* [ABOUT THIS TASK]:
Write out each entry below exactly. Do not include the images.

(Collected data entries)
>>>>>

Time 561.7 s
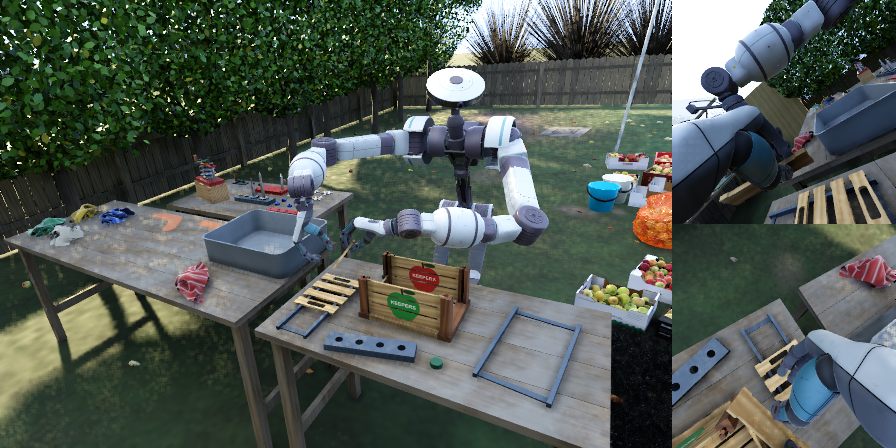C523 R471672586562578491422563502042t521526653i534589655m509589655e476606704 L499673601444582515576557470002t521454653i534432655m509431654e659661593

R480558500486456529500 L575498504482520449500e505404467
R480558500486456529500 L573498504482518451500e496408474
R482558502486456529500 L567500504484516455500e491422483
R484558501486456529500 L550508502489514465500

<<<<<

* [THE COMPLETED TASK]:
Time 561.7 s
C523 R471672586562578491422563502042t521526653i534589655m509589655e476606704 L499673601444582515576557470002t521454653i534432655m509431654e659661593

R480558500486456529500 L575498504482520449500e505404467
R480558500486456529500 L573498504482518451500e496408474
R482558502486456529500 L567500504484516455500e491422483
R484558501486456529500 L550508502489514465500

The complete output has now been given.